Emerging markets were on the cusp of something very big at the beginning of the year. People around the world were continuing to join the ranks of the middle class, helping build consumption economies. China was licking its wounds after a trade war and seemed poised for rebound after a trade deal was signed with U.S. President Donald Trump. The MSCI Emerging Markets Index had risen 18.4% in 2019. The International Monetary Fund predicted a 4.4% growth in emerging economies this year. To some minds, the fact that most of the world GDP growth has come from these economies—and the fact that they make up a fraction of the big indexes and market cap—showed a huge disconnect that smart investors could take advantage of.

Then came Covid-19. In just a few days, the pandemic made the world markets sick, forced people to stop gathering in restaurants, stop flying, stop going to movies, stop construction. Millions of migrant workers were stuck in cities far away from home in India. As global poverty estimates have risen, people who had just entered the middle class were likely suddenly wondering about having to re-enter the middle class.
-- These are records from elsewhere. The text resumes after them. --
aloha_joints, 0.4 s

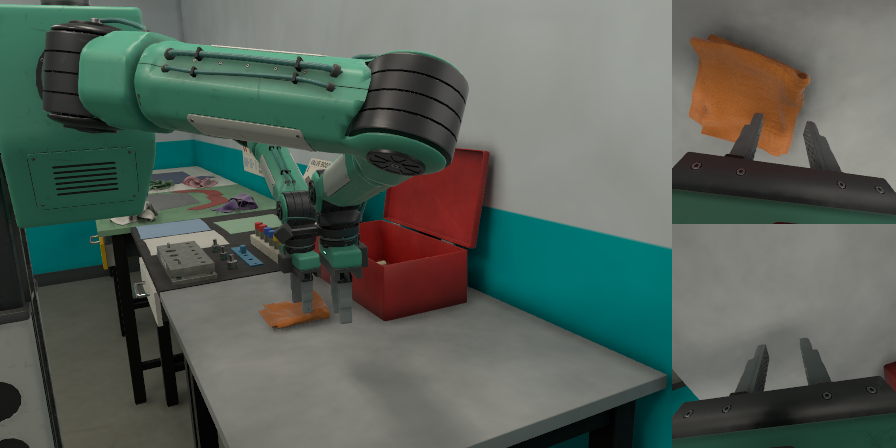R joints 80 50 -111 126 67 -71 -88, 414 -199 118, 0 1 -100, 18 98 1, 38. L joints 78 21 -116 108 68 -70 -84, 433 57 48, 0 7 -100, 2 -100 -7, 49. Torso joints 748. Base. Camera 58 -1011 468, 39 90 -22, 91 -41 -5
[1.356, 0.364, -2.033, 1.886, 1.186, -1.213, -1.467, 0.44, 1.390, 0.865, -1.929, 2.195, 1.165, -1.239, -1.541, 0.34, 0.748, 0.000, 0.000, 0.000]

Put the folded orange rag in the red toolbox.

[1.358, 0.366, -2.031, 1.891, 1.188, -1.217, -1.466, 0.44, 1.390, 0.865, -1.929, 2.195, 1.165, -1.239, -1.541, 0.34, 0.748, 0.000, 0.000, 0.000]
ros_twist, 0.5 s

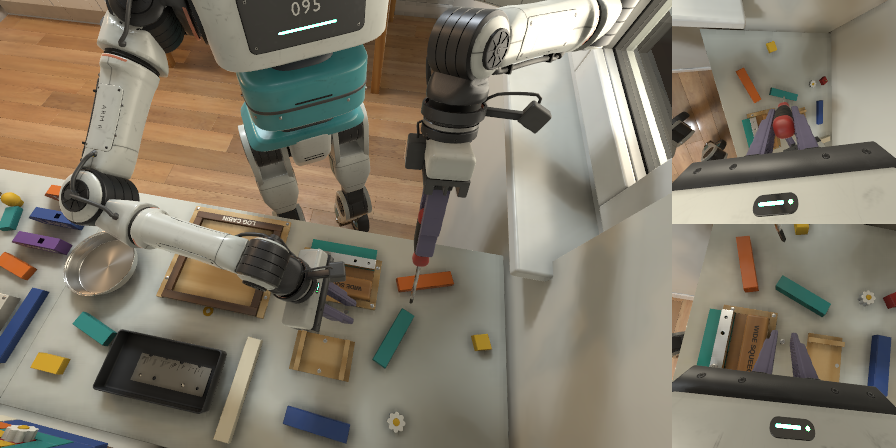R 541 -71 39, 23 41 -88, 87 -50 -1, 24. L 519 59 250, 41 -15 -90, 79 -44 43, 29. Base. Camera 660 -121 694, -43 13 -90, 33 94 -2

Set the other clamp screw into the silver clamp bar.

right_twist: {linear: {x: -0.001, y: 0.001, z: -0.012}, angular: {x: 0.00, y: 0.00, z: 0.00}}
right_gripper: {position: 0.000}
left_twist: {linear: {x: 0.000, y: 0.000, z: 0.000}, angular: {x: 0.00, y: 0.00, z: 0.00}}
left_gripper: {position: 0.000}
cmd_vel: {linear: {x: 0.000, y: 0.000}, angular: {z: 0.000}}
According to the Institute of International Finance, $83 billion in funds flowed out of emerging markets just in March—a combination of Covid-19’s chilling of the economy and the shock in oil prices. An April 9 report said, “Since January 21, our high-frequency daily tracker shows portfolio equity outflows of $72 billion and debt outflows of $25 billion.”

Portfolio managers’ disquiet over the King Midas in reverse story admit it’s been an excruciating year so far.
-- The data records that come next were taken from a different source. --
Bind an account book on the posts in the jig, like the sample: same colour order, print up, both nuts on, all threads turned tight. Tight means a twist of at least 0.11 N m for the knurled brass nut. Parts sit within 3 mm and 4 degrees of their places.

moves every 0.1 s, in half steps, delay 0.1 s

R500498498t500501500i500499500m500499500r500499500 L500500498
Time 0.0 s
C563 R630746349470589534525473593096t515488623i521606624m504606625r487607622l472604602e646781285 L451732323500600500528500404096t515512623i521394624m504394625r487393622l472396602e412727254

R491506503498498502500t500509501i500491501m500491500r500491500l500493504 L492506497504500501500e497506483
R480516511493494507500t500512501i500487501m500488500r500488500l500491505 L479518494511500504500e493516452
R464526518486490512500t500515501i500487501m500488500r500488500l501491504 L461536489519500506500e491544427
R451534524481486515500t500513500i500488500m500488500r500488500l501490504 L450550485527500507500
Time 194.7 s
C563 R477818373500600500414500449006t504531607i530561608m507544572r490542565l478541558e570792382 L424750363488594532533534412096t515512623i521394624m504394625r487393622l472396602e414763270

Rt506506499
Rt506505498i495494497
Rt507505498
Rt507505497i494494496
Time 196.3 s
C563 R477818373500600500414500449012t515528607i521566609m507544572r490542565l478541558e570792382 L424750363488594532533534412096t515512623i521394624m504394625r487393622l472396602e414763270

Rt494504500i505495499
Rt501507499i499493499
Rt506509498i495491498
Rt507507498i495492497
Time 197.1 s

Rishikesh Patel, portfolio manager of the BMO LGM Emerging Markets Equity Fund, says all the tailwinds that have spurred emerging markets’ long-term growth opportunities have now become serious liabilities—the poor infrastructure, underdeveloped health-care facilities that can get overwhelmed, a low penetration of goods and services. India, for instance, has seen a shortage of ventilators and hospital beds, according to a Brookings India report.

These markets “are going to be hit, there’s no way to sugarcoat this,” Patel says. “And if you add the oil price correction, then some of these oil exporting countries are going to get significantly impacted.” 
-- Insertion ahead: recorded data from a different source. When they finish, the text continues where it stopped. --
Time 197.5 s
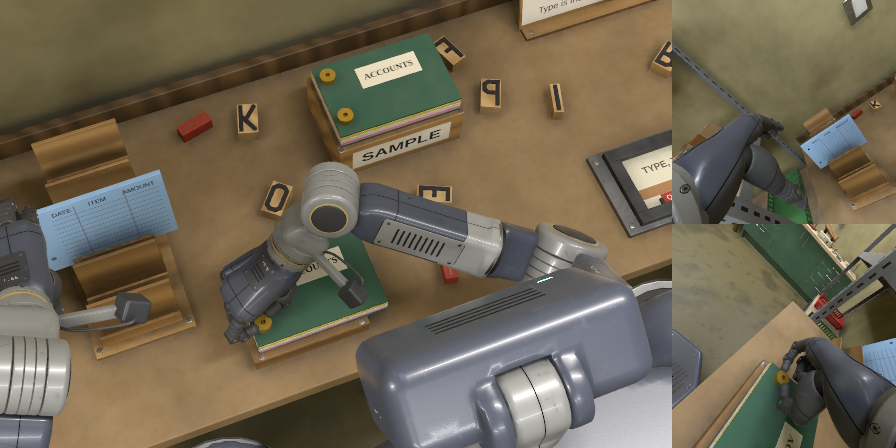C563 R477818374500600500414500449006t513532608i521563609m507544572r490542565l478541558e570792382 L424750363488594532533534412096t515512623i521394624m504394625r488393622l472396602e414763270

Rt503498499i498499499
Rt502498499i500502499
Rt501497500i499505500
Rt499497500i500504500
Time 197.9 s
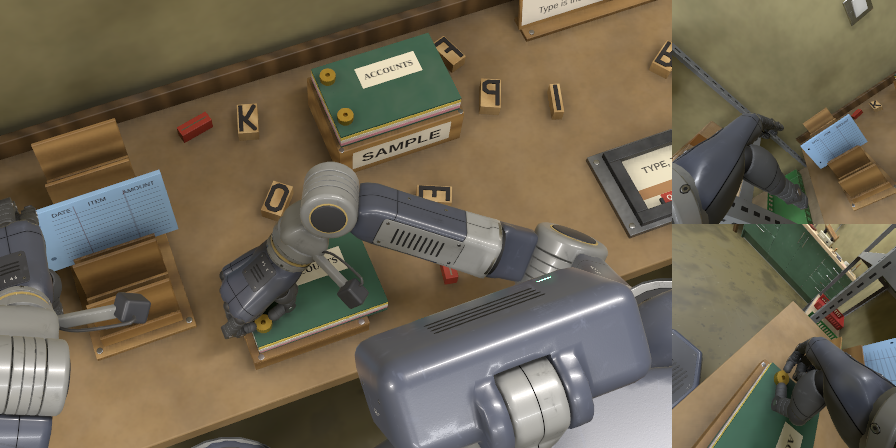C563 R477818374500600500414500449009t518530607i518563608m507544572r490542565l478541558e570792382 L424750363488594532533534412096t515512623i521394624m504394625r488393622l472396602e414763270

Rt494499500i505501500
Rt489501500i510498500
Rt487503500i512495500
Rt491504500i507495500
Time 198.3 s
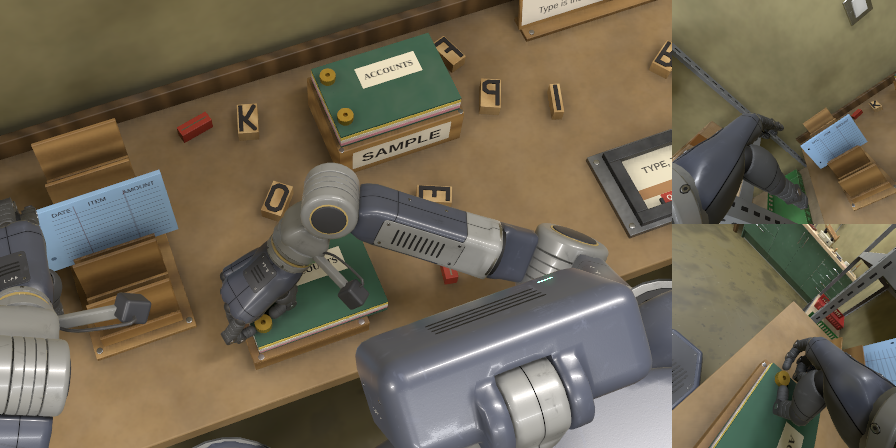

Even in emerging market countries, however, there’s a division of haves and have-nots. Asset management firm GMO said in a recent white paper that emerging market countries were divided into two camps—those with better bearings to handle the crisis and those without.

“About 60% of the MSCI EM index comprises countries that rest in what we define as a ‘safe cluster,’” said the GMO mid-April white paper, penned by Amit Bhartia, Tiger Tong, and Uday Tharar. South Korea, China, Thailand and Taiwan get good marks for their strong health-care systems; their response to the pandemic, including massive testing and early lockdowns; and for their ability to respond economically with stronger government finances and central bank balance sheets. (South Korea has about 12 hospital beds per 1,000 people, India only 0.55, says the World Health Organization.) Turkey, Mexico, Brazil, Indonesia and Malaysia also greatly suffer by GMO’s comparison.  Though Russia has the albatross of oil around its neck, it’s won high marks from these analysts for its virus response.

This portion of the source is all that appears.